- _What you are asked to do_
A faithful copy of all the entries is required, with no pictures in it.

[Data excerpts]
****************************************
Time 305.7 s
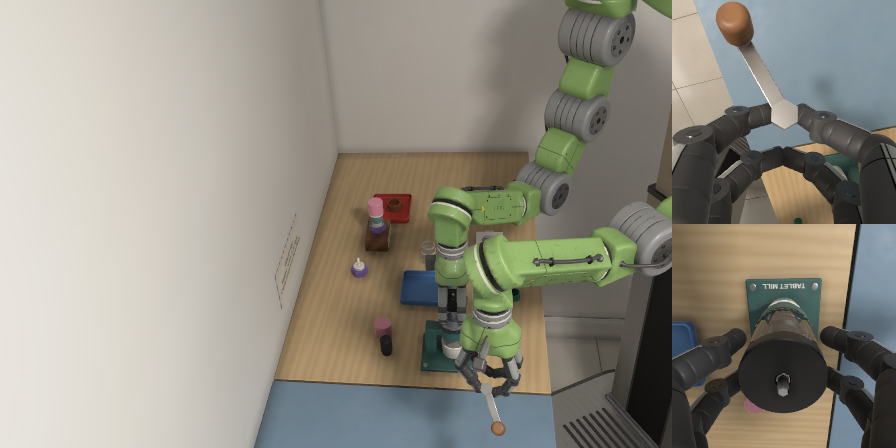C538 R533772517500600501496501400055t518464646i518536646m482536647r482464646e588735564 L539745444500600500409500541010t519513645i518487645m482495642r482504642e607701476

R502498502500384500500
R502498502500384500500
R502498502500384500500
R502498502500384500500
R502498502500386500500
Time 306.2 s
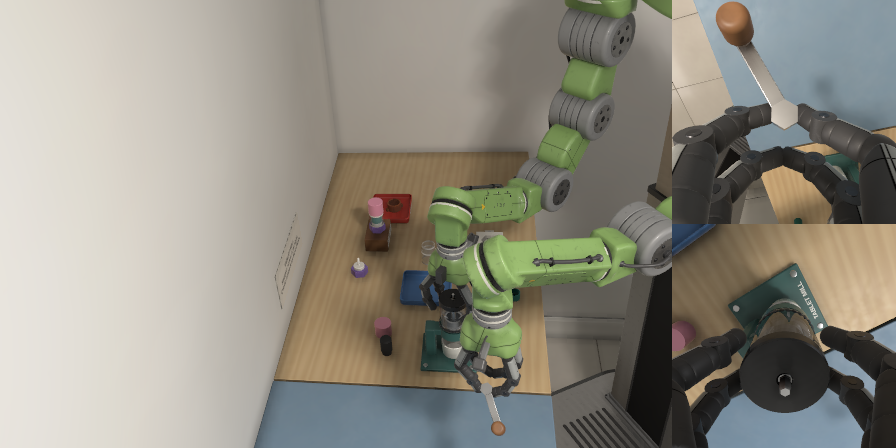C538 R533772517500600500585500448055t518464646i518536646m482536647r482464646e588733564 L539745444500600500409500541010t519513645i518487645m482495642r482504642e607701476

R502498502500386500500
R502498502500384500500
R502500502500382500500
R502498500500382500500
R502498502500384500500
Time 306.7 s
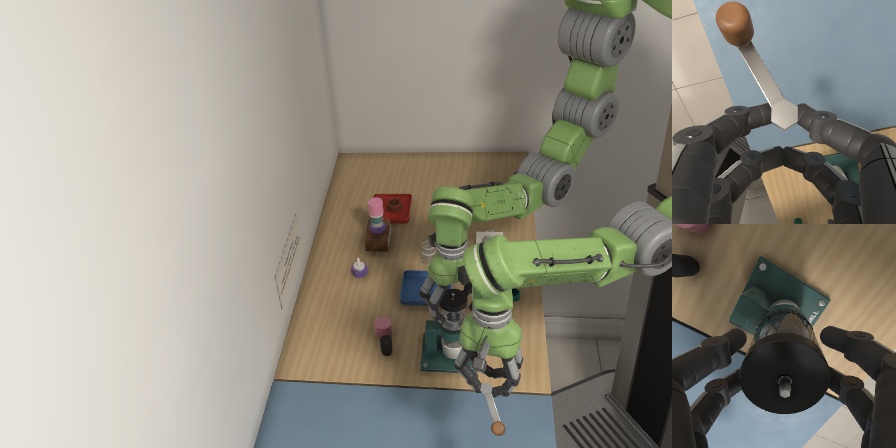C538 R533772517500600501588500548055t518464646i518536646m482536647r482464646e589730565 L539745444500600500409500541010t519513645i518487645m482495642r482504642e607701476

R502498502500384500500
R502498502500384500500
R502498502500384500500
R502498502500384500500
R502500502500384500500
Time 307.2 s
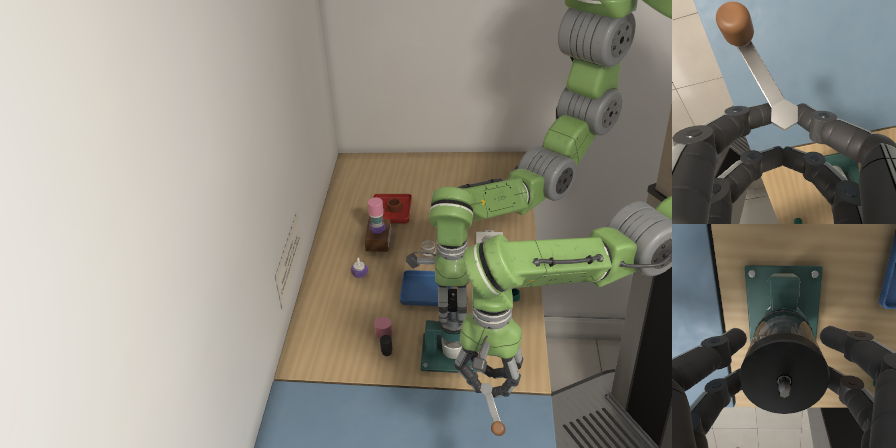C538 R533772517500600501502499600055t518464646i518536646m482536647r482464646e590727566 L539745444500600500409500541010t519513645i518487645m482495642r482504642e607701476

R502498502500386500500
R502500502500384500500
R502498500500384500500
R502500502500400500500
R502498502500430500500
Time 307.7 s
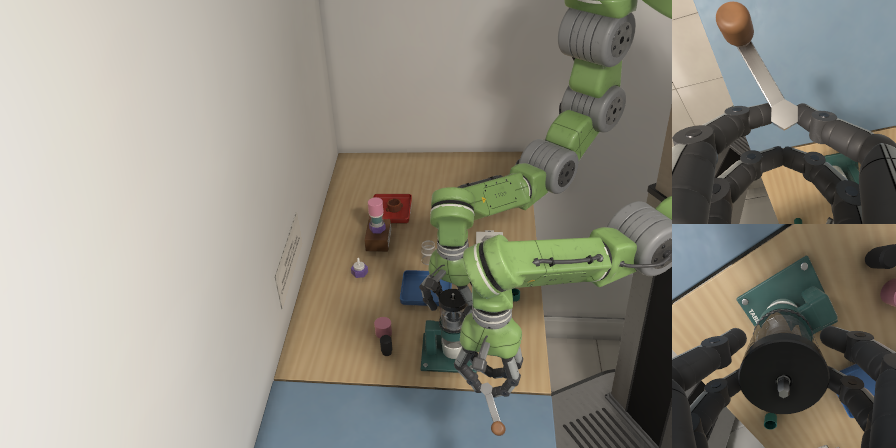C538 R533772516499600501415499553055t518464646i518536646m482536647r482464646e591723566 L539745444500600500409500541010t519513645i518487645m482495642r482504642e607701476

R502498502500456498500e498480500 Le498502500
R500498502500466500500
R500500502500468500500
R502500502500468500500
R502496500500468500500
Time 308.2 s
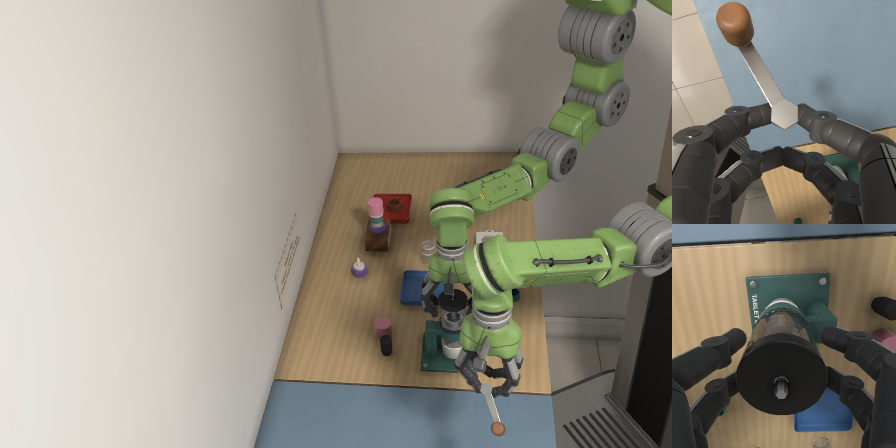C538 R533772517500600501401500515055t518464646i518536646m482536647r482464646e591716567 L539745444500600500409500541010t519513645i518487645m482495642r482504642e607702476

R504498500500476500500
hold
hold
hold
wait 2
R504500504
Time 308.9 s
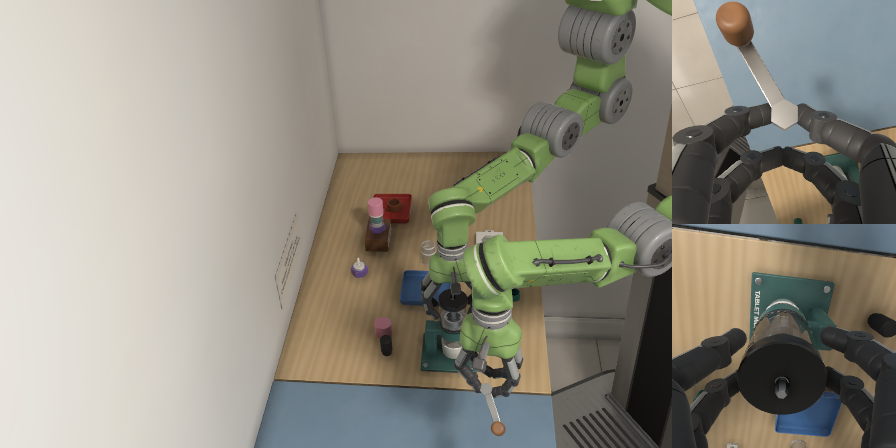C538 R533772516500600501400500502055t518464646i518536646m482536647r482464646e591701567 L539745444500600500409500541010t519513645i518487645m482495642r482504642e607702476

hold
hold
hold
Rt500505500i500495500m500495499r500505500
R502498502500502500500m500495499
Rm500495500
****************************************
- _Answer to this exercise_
Time 305.7 s
C538 R533772517500600501496501400055t518464646i518536646m482536647r482464646e588735564 L539745444500600500409500541010t519513645i518487645m482495642r482504642e607701476

R502498502500384500500
R502498502500384500500
R502498502500384500500
R502498502500384500500
R502498502500386500500
Time 306.2 s
C538 R533772517500600500585500448055t518464646i518536646m482536647r482464646e588733564 L539745444500600500409500541010t519513645i518487645m482495642r482504642e607701476

R502498502500386500500
R502498502500384500500
R502500502500382500500
R502498500500382500500
R502498502500384500500
Time 306.7 s
C538 R533772517500600501588500548055t518464646i518536646m482536647r482464646e589730565 L539745444500600500409500541010t519513645i518487645m482495642r482504642e607701476

R502498502500384500500
R502498502500384500500
R502498502500384500500
R502498502500384500500
R502500502500384500500
Time 307.2 s
C538 R533772517500600501502499600055t518464646i518536646m482536647r482464646e590727566 L539745444500600500409500541010t519513645i518487645m482495642r482504642e607701476

R502498502500386500500
R502500502500384500500
R502498500500384500500
R502500502500400500500
R502498502500430500500
Time 307.7 s
C538 R533772516499600501415499553055t518464646i518536646m482536647r482464646e591723566 L539745444500600500409500541010t519513645i518487645m482495642r482504642e607701476

R502498502500456498500e498480500 Le498502500
R500498502500466500500
R500500502500468500500
R502500502500468500500
R502496500500468500500
Time 308.2 s
C538 R533772517500600501401500515055t518464646i518536646m482536647r482464646e591716567 L539745444500600500409500541010t519513645i518487645m482495642r482504642e607702476

R504498500500476500500
hold
hold
hold
wait 2
R504500504
Time 308.9 s
C538 R533772516500600501400500502055t518464646i518536646m482536647r482464646e591701567 L539745444500600500409500541010t519513645i518487645m482495642r482504642e607702476

hold
hold
hold
Rt500505500i500495500m500495499r500505500
R502498502500502500500m500495499
Rm500495500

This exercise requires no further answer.